S&P EZ actions hit Portugal, Italy and Spain covered
Wednesday, 1 February 2012
Downgrades of France, Italy, Portugal and Spain by Standard & Poor’s on 13 January as part of rating actions on 16 euro-zone sovereigns have led to cuts to two Portuguese covered bond programmes, and one Italian and one Spanish programme, while three French issuers’ covered bonds escaped being cut as a result of the sovereign downgrades.
The rating agency also placed various Portuguese and Spanish bank ratings on Credit Watch Negative after downgrading Portugal to sub-investment grade (BB) and Spain to A, with both sovereign ratings on negative outlook.
S&P yesterday (Tuesday) cut the ratings of mortgage covered bonds issued by Banco Santander Totta (from A to A-), and mortgage and public sector covered bonds issued by Banco BPI. BPI’s mortgage covered bond (obrigações hipotecárias) programme was downgraded from A+ to A- and its public sector programme (obrigações sobre o sector public) from BBB to BB+.

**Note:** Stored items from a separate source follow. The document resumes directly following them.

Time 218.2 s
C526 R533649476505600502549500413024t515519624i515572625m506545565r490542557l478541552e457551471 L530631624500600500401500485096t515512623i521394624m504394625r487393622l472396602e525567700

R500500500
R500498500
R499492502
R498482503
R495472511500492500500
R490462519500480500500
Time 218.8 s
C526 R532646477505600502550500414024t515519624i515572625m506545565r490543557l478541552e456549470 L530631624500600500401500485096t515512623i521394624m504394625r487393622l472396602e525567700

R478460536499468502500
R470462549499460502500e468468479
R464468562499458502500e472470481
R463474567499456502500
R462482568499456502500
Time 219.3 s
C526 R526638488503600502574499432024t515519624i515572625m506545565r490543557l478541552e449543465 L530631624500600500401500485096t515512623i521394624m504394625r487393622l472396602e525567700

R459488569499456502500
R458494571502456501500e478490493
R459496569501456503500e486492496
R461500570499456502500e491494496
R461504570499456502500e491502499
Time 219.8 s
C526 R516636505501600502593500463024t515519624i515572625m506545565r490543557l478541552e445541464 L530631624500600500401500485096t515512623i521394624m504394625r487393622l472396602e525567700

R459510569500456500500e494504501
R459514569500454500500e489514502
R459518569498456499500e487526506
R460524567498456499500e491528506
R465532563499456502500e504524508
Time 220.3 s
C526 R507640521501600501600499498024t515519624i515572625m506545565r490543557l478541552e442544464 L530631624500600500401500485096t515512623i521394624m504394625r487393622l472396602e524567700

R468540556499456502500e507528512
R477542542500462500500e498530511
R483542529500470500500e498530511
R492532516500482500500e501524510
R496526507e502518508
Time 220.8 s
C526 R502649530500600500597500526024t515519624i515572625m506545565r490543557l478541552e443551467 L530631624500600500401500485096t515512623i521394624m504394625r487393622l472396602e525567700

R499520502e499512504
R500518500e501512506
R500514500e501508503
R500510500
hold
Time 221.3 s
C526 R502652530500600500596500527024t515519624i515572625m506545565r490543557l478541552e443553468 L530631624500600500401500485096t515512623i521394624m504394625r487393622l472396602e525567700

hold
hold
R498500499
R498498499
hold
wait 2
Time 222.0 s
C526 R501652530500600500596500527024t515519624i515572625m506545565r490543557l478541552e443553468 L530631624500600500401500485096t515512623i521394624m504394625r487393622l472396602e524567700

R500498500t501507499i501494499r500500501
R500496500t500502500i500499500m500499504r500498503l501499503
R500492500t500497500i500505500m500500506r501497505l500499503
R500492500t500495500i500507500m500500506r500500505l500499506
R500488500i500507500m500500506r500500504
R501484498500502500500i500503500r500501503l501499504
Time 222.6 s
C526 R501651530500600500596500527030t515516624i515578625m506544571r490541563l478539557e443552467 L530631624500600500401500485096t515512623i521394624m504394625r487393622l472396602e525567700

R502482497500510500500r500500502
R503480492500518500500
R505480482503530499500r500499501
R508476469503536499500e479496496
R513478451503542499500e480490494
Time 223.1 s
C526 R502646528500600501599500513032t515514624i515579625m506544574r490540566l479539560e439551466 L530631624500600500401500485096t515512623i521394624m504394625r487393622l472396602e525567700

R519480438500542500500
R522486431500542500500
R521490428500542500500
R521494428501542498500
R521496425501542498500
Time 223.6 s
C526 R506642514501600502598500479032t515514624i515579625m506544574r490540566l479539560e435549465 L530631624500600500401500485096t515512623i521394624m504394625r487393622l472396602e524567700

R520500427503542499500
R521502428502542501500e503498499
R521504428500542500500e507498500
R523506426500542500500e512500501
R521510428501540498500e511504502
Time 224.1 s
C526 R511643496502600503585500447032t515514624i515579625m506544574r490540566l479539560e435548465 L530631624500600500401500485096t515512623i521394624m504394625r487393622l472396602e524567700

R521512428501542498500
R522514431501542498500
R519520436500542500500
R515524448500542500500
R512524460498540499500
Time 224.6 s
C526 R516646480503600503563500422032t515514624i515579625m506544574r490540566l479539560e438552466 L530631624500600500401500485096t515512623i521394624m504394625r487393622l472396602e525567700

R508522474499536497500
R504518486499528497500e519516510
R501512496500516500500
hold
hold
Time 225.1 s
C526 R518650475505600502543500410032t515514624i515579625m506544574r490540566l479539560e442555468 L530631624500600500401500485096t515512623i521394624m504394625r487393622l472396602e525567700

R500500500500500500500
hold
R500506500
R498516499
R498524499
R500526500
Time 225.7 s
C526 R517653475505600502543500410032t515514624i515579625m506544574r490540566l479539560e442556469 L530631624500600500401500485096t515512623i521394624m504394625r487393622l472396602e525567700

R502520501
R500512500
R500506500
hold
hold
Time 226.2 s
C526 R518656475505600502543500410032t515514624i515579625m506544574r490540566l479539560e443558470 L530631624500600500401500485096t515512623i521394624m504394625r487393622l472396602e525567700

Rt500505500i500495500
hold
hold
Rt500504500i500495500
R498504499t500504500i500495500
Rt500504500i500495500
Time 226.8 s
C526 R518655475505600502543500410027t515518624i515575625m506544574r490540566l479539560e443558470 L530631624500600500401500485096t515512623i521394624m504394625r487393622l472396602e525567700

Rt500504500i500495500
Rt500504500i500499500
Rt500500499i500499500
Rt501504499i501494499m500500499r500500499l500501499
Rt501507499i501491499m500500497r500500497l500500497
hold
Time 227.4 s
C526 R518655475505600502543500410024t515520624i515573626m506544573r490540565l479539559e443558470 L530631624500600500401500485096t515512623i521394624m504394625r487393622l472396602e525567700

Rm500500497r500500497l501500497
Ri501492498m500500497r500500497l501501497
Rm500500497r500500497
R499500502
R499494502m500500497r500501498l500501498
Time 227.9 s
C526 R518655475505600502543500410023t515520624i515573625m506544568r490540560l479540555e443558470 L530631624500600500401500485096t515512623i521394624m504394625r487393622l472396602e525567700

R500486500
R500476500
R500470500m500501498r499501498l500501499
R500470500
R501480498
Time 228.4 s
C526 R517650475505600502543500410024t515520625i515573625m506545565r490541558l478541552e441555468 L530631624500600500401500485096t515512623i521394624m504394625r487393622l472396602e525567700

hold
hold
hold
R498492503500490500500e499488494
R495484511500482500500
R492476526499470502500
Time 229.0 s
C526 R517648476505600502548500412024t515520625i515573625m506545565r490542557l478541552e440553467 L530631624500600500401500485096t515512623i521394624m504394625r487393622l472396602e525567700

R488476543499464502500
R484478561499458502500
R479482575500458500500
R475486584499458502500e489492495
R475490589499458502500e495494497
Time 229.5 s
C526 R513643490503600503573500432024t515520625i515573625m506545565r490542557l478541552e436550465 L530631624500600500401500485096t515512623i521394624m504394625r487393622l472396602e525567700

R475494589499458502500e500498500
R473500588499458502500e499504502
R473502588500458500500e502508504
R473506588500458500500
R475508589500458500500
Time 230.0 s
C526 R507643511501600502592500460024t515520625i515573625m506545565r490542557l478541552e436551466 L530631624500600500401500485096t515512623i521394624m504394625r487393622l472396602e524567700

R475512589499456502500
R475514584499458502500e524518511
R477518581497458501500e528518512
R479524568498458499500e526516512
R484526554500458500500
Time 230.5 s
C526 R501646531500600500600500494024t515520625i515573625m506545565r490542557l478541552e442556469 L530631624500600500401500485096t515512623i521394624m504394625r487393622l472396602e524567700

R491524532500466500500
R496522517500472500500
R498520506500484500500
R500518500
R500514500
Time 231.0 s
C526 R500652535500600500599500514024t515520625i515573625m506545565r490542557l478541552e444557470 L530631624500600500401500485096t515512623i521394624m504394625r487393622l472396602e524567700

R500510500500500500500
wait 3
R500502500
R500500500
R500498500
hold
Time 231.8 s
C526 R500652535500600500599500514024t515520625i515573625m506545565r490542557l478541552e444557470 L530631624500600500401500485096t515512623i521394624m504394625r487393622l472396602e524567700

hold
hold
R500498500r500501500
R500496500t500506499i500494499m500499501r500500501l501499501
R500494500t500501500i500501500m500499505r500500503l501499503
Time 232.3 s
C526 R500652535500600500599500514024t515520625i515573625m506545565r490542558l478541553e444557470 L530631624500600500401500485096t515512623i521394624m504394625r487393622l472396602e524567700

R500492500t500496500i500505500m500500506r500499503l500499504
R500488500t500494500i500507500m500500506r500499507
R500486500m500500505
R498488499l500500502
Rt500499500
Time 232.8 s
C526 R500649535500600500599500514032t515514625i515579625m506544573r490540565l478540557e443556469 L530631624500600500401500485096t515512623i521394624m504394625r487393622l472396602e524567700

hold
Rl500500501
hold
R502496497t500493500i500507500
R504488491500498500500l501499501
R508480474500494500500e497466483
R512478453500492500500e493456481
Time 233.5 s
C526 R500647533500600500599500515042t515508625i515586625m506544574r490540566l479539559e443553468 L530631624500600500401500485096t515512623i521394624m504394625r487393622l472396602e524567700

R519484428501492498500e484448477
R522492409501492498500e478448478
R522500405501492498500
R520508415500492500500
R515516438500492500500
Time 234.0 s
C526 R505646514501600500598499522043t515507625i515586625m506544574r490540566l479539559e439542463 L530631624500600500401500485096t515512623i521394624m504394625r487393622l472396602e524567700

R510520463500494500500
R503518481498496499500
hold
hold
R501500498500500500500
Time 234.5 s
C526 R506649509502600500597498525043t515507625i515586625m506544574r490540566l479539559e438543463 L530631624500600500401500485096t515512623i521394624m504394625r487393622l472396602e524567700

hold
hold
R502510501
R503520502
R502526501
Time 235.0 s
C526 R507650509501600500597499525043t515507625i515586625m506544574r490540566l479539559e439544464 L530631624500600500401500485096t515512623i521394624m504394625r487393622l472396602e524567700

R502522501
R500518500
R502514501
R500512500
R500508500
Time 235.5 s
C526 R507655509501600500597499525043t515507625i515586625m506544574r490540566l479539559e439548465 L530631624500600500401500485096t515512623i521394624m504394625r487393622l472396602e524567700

The covered bond ratings remain on negative review, in line with the status of the issuer ratings. S&P said that the rating actions reflect Portugal’s revised sovereign rating and the impact of the country risk exposure on the covered bond programmes.
Banco BPI last Thursday launched a tender offer to buy back a Eu1bn 2015 mortgage covered bond, and S&P said that it will consider this liability management exercise as well as any changes in the composition of the cover pool.
S&P also downgraded public sector covered bonds issued by Spain’s Banco Bilbao Vizcaya Argentaria (BBVA), from AA to A+, on negative outlook. This follows a two notch downgrade of the sovereign on 13 January, from AA- to A.
The rating agency on 13 January also cut Italy, from A to BBB+, and yesterday downgraded the ratings of mortgage covered bonds issued by UniCredit, from AAA to AA+, on negative outlook.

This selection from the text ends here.